Riemann series theorem and bounded permutations? Let $(a_1, a_2, a_3, ...)$ be a sequence of real numbers, with $\sum_{n=1}^{\infty} a_n = L$ conditionally convergent. We know by Riemann series theorem that for any real $M$, there exists a permutation $\pi$ such that
$$
\sum_{n=1}^{\infty} a_{\pi(n)} = M
$$
I noticed there seems to be a pattern that all of these permutations seem to follow to allow for convergence to some different value other than $L$, or to fail to converge. Namely, that they are able to send $a_n$ an arbitrarily far distance away from its original place in the series. In other words, it seems all permutations that allow for this to happen are "not bounded", if we define bounded here as follows:
A permutation $\pi$ is bounded if $$\exists M\in \mathbb{N}, \forall i \in \mathbb{N}, |\pi(i) - i| < M$$
Is my intuition correct here? I've been trying to prove it, but my efforts are handwavy at best. If this is true, is this the strongest condition we can place on $\pi$ such that $\sum_{n=1}^{\infty} a_n = L \Rightarrow \sum_{n=1}^{\infty} a_{\pi(n)} = L$?
This answer I found seems to be related, but I'm not sure I  understand what it means to "map [1, N] to a bounded number of intervals of integers, with the bound allowed to depend on the permutation but not on N".
 A: You are correct, the permutation needs to be unbounded in order for it to change the final sum!
To prove this, it's probably easier to show that if a permutation is bounded, then the sum cannot change. I will only give an idea of how to prove the statement, but I hope it is enough to show how the formal proof could go.

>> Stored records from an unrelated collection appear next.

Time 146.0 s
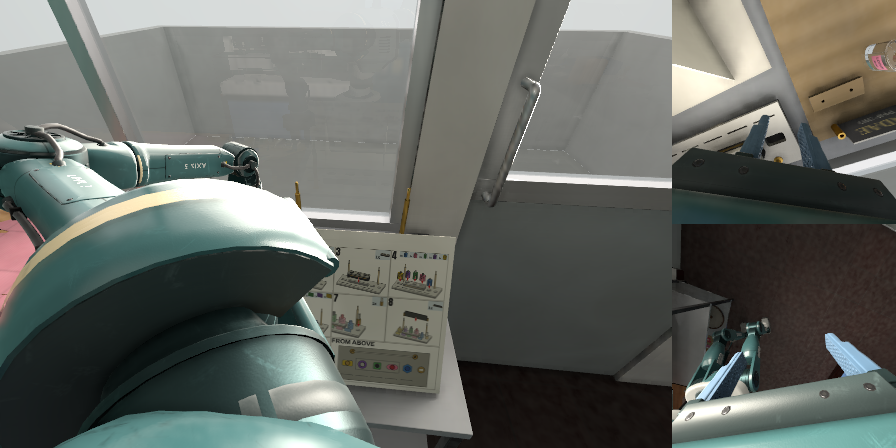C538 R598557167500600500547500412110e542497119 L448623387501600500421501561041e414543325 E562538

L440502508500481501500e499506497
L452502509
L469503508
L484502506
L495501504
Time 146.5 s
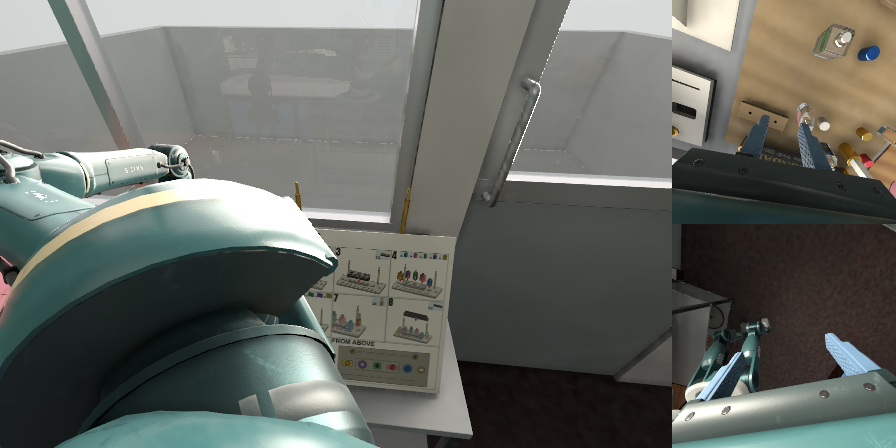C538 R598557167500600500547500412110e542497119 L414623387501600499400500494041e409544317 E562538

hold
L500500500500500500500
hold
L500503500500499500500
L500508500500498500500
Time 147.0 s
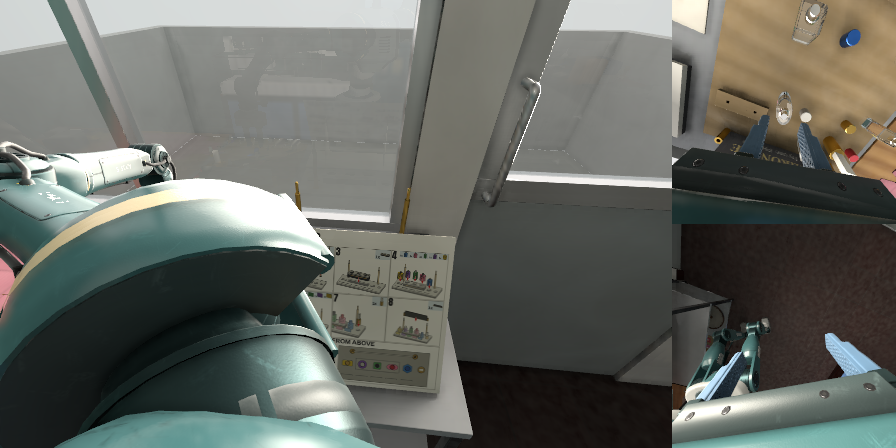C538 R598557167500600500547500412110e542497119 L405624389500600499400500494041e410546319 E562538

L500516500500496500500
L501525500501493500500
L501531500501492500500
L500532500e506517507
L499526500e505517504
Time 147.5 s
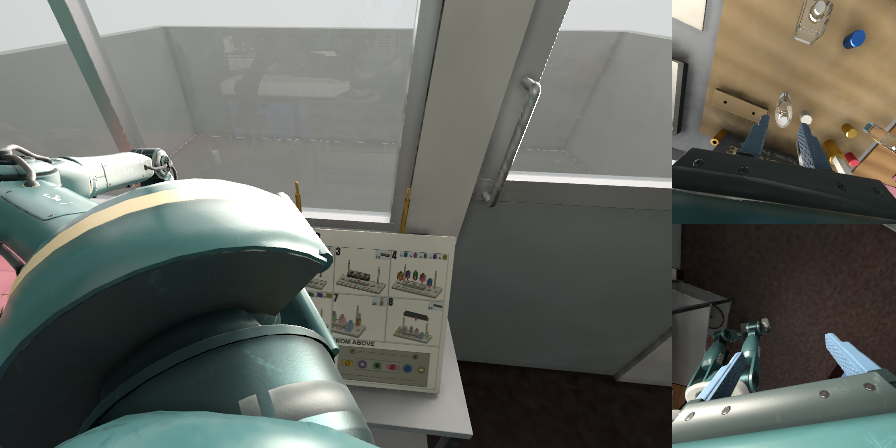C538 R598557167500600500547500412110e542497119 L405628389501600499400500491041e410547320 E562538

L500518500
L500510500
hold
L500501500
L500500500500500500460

Take some $N$ and look at the values $$\sum_{n=1}^N a_n$$ and $$\sum_{n=1}^N a_{\pi(n)}.$$
The limits of these values as $N\to\infty$ are, of course, the respective infinite sums. Now, if $\pi$ is bounded, then you know that, for every $n$, you have $\pi(n)\leq n+M$, which means
$$\{\pi(1), \pi(2),\pi(3),\dots, \pi(M-N)\}\subseteq \{1,2,3,\dots,N\}$$
and, because an inverse of a bounded permutation is also bounded, you also have
$$\{1,2,3,\dots,M-N\}\subseteq\{\pi(1),\pi(2),\dots,\pi(N)\}$$
which means that the two partial sums can only really differ in the last $M$ terms. Since the sum of the last two terms goes to $0$ as $N$ is big, the two partial sums must converge to the same number.